The disclosure comes as Mandelson and other peers are expected to face pressure from the House of Lords authorities to declare their clients.

Global Counsel, the consultancy Mandelson chairs, does not name its clients as it “respects their privacy”. But after inquiries by the Guardian, he has confirmed that Global Counsel has a contract with APP, the first time he has acknowledged a client of his firm. The company says it is helping APP meet new EU rules requiring timber imported from Indonesia to be sustainably sourced.

The peer acquired a large roster of contacts from his time as the European trade commissioner between 2004 and 2008, and as a key member of the administrations of Tony Blair and Gordon Brown.

There has been long-running concern about politicians who exploit their contacts and knowledge gained while in public office after they leave power. …

The peer has travelled twice to Jakarta in recent months and held meetings with the EU ambassador there; his staff have met members of the Indonesian government.

When Mandelson lost his post as business secretary after the 2010 general election, he set up the “strategic advice consultancy” with financial backing from WPP, the marketing services group headed by Sir Martin Sorrell. Under Whitehall rules, he was barred from lobbying ministers and officials in the British government for two years after he left office. It appears that he has been concentrating on getting work from foreign companies.

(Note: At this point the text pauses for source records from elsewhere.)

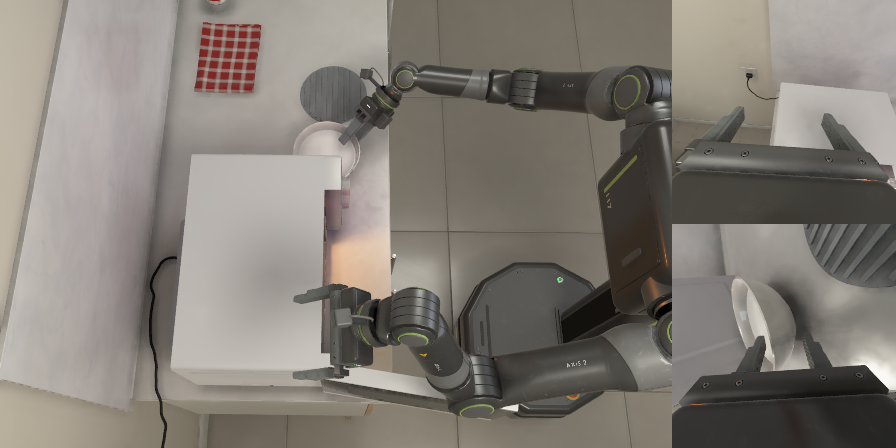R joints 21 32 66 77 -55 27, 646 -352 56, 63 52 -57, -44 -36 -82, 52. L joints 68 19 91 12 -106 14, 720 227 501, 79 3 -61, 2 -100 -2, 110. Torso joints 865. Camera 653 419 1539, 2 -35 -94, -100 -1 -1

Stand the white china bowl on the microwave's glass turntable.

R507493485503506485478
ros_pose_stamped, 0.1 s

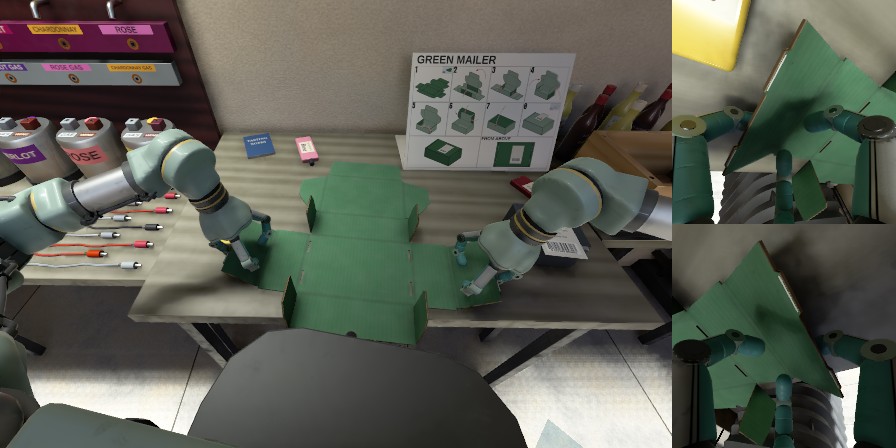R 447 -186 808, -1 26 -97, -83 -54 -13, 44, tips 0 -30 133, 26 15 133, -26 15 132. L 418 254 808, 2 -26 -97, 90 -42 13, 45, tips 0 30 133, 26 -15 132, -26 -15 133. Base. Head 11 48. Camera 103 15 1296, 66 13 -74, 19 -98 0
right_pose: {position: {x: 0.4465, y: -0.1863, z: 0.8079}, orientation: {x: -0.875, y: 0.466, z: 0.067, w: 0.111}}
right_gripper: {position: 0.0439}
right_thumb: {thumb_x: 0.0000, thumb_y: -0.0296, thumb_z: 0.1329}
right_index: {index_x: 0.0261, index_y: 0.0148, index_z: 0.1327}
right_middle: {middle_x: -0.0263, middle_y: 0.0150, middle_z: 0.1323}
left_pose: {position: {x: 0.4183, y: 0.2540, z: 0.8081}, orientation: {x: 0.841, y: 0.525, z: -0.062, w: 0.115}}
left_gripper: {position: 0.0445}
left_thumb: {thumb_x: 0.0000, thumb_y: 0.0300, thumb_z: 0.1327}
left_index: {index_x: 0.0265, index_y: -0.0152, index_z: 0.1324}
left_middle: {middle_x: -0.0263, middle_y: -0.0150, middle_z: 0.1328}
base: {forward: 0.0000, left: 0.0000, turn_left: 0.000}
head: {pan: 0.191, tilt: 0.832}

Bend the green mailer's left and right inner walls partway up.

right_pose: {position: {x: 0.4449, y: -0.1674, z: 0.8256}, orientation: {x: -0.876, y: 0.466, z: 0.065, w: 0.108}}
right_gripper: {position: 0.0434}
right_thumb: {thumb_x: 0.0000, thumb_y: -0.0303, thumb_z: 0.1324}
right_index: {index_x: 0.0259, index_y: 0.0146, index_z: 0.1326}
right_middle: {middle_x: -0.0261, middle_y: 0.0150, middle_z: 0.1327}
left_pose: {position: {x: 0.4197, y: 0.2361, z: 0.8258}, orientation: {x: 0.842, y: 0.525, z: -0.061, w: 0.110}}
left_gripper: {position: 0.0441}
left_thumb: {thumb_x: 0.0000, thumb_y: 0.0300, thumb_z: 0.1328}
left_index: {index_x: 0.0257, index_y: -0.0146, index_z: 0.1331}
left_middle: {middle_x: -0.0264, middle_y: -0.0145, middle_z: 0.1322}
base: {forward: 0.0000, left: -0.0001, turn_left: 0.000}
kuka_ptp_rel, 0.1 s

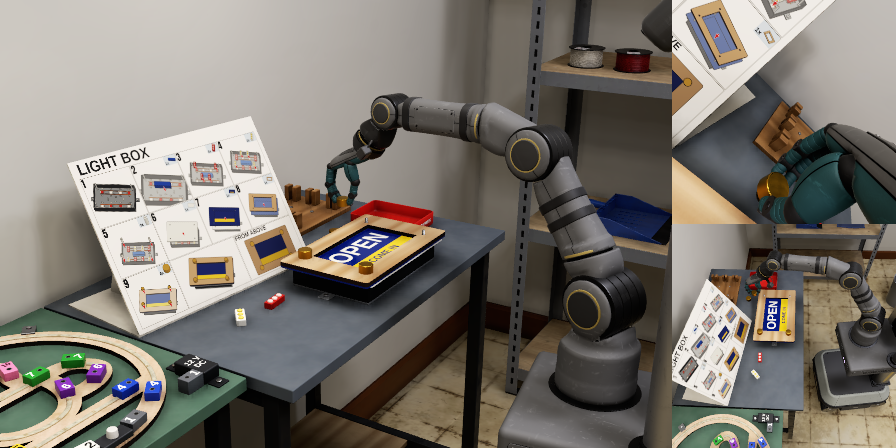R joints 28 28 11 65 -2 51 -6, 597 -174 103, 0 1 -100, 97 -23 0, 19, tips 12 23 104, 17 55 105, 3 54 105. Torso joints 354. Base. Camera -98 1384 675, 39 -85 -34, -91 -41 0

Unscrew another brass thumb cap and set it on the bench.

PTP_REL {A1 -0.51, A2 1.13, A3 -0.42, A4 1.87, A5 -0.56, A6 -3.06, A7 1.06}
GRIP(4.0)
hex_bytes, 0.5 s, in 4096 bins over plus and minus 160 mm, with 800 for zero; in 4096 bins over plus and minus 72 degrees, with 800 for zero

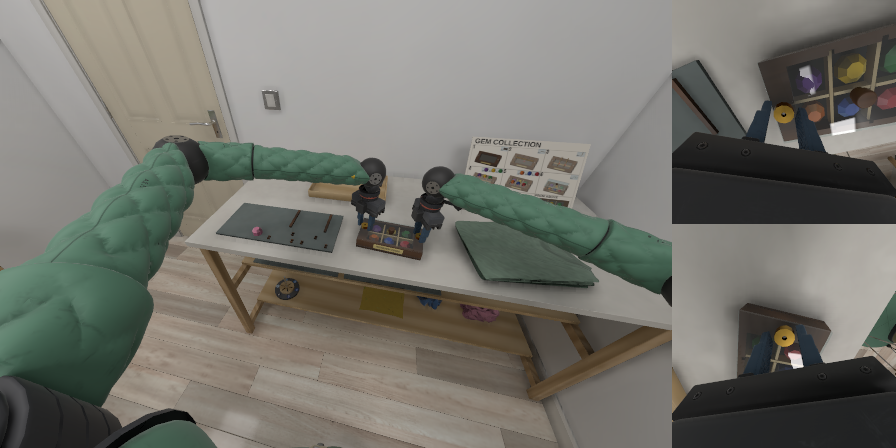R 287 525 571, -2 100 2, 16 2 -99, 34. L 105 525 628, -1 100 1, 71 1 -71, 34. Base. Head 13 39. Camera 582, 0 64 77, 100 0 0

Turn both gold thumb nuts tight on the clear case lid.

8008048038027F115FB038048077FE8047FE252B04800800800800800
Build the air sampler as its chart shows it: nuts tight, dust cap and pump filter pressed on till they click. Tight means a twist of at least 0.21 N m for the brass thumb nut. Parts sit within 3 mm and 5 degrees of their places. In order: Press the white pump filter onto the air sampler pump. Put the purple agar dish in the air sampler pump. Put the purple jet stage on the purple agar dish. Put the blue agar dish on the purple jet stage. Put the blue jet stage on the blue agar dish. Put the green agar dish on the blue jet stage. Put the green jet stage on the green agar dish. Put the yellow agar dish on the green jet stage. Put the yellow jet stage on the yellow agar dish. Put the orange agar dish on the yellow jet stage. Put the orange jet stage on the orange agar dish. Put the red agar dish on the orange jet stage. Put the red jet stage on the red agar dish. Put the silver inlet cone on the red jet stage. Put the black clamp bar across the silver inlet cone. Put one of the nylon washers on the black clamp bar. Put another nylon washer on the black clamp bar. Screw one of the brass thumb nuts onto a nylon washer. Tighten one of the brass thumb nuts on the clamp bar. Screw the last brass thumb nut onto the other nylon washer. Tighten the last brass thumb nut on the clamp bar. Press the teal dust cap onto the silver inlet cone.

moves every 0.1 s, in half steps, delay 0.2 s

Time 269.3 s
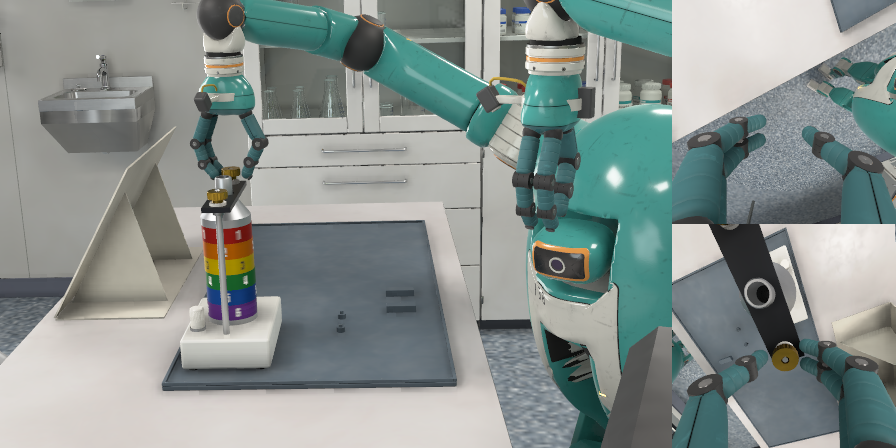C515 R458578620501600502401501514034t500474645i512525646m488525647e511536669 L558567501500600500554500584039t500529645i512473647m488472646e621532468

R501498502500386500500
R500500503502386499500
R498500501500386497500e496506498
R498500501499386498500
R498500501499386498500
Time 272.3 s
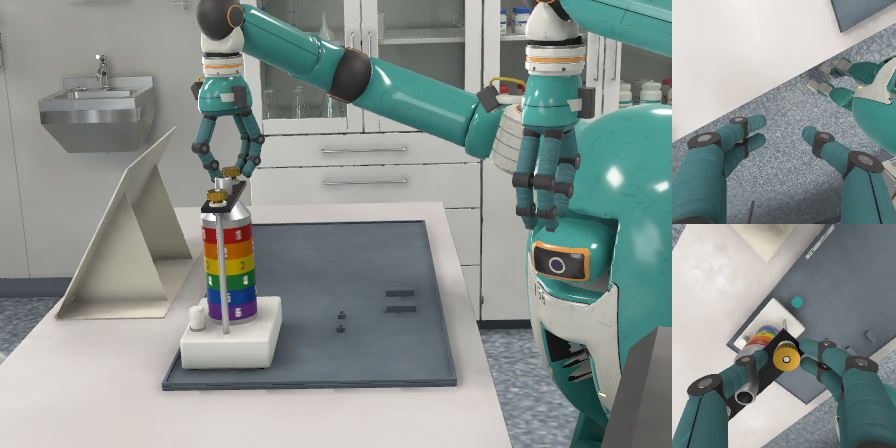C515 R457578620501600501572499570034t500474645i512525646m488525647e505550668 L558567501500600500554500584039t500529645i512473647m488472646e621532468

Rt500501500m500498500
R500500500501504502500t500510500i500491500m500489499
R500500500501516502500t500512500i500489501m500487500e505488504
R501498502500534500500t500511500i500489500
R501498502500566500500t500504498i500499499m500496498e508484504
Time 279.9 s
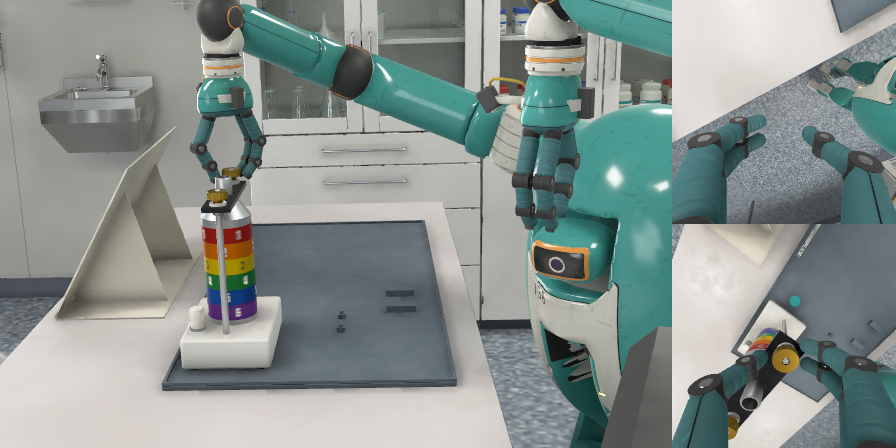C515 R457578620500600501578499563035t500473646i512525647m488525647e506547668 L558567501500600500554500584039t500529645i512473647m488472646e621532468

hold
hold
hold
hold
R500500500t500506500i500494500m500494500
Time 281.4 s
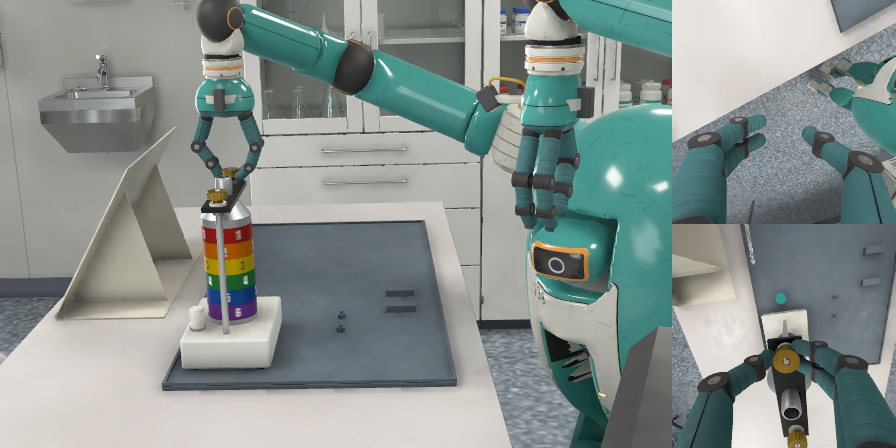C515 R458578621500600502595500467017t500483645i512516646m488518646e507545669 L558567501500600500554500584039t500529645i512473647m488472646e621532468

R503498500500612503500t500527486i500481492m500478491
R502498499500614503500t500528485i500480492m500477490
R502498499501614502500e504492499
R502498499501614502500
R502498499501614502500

Mandelson has been accused of using a loophole in the Lords’ register of financial interests to sidestep a new requirement to disclose certain clients of Global Counsel. He is understood to reject the accusation on the grounds that he acted with advice from the Lords authorities. A Lords committee is reportedly recommending that peers who have set up consultancies declare their clients or leave the parliament.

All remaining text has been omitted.